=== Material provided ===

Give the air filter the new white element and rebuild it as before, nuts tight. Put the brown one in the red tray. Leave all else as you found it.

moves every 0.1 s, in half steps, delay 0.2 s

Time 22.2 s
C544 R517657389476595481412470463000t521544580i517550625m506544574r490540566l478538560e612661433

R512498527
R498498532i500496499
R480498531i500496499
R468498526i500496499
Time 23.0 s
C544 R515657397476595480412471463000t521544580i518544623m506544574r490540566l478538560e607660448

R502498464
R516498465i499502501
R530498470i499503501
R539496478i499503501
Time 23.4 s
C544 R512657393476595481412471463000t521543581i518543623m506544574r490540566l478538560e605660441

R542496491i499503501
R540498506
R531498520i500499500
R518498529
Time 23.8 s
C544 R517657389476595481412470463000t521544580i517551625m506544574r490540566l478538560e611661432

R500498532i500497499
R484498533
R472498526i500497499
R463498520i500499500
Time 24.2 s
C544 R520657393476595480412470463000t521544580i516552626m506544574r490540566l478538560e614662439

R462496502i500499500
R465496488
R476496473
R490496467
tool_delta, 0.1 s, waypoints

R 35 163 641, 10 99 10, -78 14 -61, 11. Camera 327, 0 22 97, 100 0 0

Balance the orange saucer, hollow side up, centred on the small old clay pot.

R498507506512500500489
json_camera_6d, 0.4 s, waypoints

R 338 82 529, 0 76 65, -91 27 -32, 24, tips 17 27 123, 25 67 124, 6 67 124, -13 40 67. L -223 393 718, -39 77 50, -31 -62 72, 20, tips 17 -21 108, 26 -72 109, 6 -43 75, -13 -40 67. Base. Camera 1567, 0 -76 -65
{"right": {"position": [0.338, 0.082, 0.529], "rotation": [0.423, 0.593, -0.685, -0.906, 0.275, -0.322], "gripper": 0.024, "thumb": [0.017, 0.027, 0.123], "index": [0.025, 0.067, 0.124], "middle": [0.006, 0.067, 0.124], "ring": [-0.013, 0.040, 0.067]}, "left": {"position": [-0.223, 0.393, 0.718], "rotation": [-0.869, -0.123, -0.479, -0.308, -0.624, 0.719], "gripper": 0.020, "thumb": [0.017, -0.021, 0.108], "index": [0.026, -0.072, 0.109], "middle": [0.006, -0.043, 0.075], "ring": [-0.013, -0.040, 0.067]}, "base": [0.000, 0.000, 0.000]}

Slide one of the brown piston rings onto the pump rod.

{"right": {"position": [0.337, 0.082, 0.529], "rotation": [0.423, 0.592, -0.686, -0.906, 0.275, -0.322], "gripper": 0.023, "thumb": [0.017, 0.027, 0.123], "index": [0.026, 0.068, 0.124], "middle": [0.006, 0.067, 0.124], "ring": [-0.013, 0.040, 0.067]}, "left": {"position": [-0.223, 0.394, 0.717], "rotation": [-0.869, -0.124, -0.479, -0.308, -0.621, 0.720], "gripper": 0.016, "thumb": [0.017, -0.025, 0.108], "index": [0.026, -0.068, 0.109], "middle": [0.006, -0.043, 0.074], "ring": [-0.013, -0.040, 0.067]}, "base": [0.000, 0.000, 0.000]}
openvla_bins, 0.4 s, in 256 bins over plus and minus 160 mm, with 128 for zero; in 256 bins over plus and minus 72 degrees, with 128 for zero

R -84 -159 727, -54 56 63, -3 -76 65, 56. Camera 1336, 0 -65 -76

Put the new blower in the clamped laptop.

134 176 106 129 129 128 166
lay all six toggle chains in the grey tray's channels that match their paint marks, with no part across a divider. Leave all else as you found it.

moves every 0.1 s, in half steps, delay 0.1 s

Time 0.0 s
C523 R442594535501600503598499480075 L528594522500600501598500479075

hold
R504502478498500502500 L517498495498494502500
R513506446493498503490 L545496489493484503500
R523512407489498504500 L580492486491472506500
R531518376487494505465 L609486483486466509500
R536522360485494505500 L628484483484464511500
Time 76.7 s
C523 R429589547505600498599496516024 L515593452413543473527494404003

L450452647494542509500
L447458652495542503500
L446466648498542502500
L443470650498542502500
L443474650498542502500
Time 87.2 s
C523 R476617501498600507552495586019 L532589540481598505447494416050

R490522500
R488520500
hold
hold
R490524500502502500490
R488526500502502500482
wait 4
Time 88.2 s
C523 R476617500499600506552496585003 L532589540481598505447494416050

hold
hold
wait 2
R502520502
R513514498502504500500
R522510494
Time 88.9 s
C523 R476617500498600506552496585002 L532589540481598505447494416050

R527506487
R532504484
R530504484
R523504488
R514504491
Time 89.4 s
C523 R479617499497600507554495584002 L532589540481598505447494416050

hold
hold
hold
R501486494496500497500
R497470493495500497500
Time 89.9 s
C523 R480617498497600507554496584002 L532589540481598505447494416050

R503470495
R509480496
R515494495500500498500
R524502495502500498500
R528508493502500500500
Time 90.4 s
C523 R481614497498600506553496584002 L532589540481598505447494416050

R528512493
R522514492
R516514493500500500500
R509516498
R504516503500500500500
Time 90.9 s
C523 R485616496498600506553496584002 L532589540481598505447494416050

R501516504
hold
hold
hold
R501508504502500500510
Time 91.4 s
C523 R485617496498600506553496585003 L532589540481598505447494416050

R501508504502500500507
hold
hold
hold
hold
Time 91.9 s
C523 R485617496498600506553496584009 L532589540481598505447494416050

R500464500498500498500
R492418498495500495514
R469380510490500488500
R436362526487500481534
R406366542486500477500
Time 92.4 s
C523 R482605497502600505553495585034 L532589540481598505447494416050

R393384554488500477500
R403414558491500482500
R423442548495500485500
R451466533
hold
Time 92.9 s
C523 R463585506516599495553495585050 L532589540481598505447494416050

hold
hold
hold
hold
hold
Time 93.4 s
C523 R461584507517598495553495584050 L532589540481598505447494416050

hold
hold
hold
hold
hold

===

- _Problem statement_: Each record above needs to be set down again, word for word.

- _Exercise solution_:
Give the air filter the new white element and rebuild it as before, nuts tight. Put the brown one in the red tray. Leave all else as you found it.

moves every 0.1 s, in half steps, delay 0.2 s

Time 22.2 s
C544 R517657389476595481412470463000t521544580i517550625m506544574r490540566l478538560e612661433

R512498527
R498498532i500496499
R480498531i500496499
R468498526i500496499
Time 23.0 s
C544 R515657397476595480412471463000t521544580i518544623m506544574r490540566l478538560e607660448

R502498464
R516498465i499502501
R530498470i499503501
R539496478i499503501
Time 23.4 s
C544 R512657393476595481412471463000t521543581i518543623m506544574r490540566l478538560e605660441

R542496491i499503501
R540498506
R531498520i500499500
R518498529
Time 23.8 s
C544 R517657389476595481412470463000t521544580i517551625m506544574r490540566l478538560e611661432

R500498532i500497499
R484498533
R472498526i500497499
R463498520i500499500
Time 24.2 s
C544 R520657393476595480412470463000t521544580i516552626m506544574r490540566l478538560e614662439

R462496502i500499500
R465496488
R476496473
R490496467
tool_delta, 0.1 s, waypoints

R 35 163 641, 10 99 10, -78 14 -61, 11. Camera 327, 0 22 97, 100 0 0

Balance the orange saucer, hollow side up, centred on the small old clay pot.

R498507506512500500489
json_camera_6d, 0.4 s, waypoints

R 338 82 529, 0 76 65, -91 27 -32, 24, tips 17 27 123, 25 67 124, 6 67 124, -13 40 67. L -223 393 718, -39 77 50, -31 -62 72, 20, tips 17 -21 108, 26 -72 109, 6 -43 75, -13 -40 67. Base. Camera 1567, 0 -76 -65
{"right": {"position": [0.338, 0.082, 0.529], "rotation": [0.423, 0.593, -0.685, -0.906, 0.275, -0.322], "gripper": 0.024, "thumb": [0.017, 0.027, 0.123], "index": [0.025, 0.067, 0.124], "middle": [0.006, 0.067, 0.124], "ring": [-0.013, 0.040, 0.067]}, "left": {"position": [-0.223, 0.393, 0.718], "rotation": [-0.869, -0.123, -0.479, -0.308, -0.624, 0.719], "gripper": 0.020, "thumb": [0.017, -0.021, 0.108], "index": [0.026, -0.072, 0.109], "middle": [0.006, -0.043, 0.075], "ring": [-0.013, -0.040, 0.067]}, "base": [0.000, 0.000, 0.000]}

Slide one of the brown piston rings onto the pump rod.

{"right": {"position": [0.337, 0.082, 0.529], "rotation": [0.423, 0.592, -0.686, -0.906, 0.275, -0.322], "gripper": 0.023, "thumb": [0.017, 0.027, 0.123], "index": [0.026, 0.068, 0.124], "middle": [0.006, 0.067, 0.124], "ring": [-0.013, 0.040, 0.067]}, "left": {"position": [-0.223, 0.394, 0.717], "rotation": [-0.869, -0.124, -0.479, -0.308, -0.621, 0.720], "gripper": 0.016, "thumb": [0.017, -0.025, 0.108], "index": [0.026, -0.068, 0.109], "middle": [0.006, -0.043, 0.074], "ring": [-0.013, -0.040, 0.067]}, "base": [0.000, 0.000, 0.000]}
openvla_bins, 0.4 s, in 256 bins over plus and minus 160 mm, with 128 for zero; in 256 bins over plus and minus 72 degrees, with 128 for zero

R -84 -159 727, -54 56 63, -3 -76 65, 56. Camera 1336, 0 -65 -76

Put the new blower in the clamped laptop.

134 176 106 129 129 128 166
lay all six toggle chains in the grey tray's channels that match their paint marks, with no part across a divider. Leave all else as you found it.

moves every 0.1 s, in half steps, delay 0.1 s

Time 0.0 s
C523 R442594535501600503598499480075 L528594522500600501598500479075

hold
R504502478498500502500 L517498495498494502500
R513506446493498503490 L545496489493484503500
R523512407489498504500 L580492486491472506500
R531518376487494505465 L609486483486466509500
R536522360485494505500 L628484483484464511500
Time 76.7 s
C523 R429589547505600498599496516024 L515593452413543473527494404003

L450452647494542509500
L447458652495542503500
L446466648498542502500
L443470650498542502500
L443474650498542502500
Time 87.2 s
C523 R476617501498600507552495586019 L532589540481598505447494416050

R490522500
R488520500
hold
hold
R490524500502502500490
R488526500502502500482
wait 4
Time 88.2 s
C523 R476617500499600506552496585003 L532589540481598505447494416050

hold
hold
wait 2
R502520502
R513514498502504500500
R522510494
Time 88.9 s
C523 R476617500498600506552496585002 L532589540481598505447494416050

R527506487
R532504484
R530504484
R523504488
R514504491
Time 89.4 s
C523 R479617499497600507554495584002 L532589540481598505447494416050

hold
hold
hold
R501486494496500497500
R497470493495500497500
Time 89.9 s
C523 R480617498497600507554496584002 L532589540481598505447494416050

R503470495
R509480496
R515494495500500498500
R524502495502500498500
R528508493502500500500
Time 90.4 s
C523 R481614497498600506553496584002 L532589540481598505447494416050

R528512493
R522514492
R516514493500500500500
R509516498
R504516503500500500500
Time 90.9 s
C523 R485616496498600506553496584002 L532589540481598505447494416050

R501516504
hold
hold
hold
R501508504502500500510
Time 91.4 s
C523 R485617496498600506553496585003 L532589540481598505447494416050

R501508504502500500507
hold
hold
hold
hold
Time 91.9 s
C523 R485617496498600506553496584009 L532589540481598505447494416050

R500464500498500498500
R492418498495500495514
R469380510490500488500
R436362526487500481534
R406366542486500477500
Time 92.4 s
C523 R482605497502600505553495585034 L532589540481598505447494416050

R393384554488500477500
R403414558491500482500
R423442548495500485500
R451466533
hold
Time 92.9 s
C523 R463585506516599495553495585050 L532589540481598505447494416050

hold
hold
hold
hold
hold
Time 93.4 s
C523 R461584507517598495553495584050 L532589540481598505447494416050

hold
hold
hold
hold
hold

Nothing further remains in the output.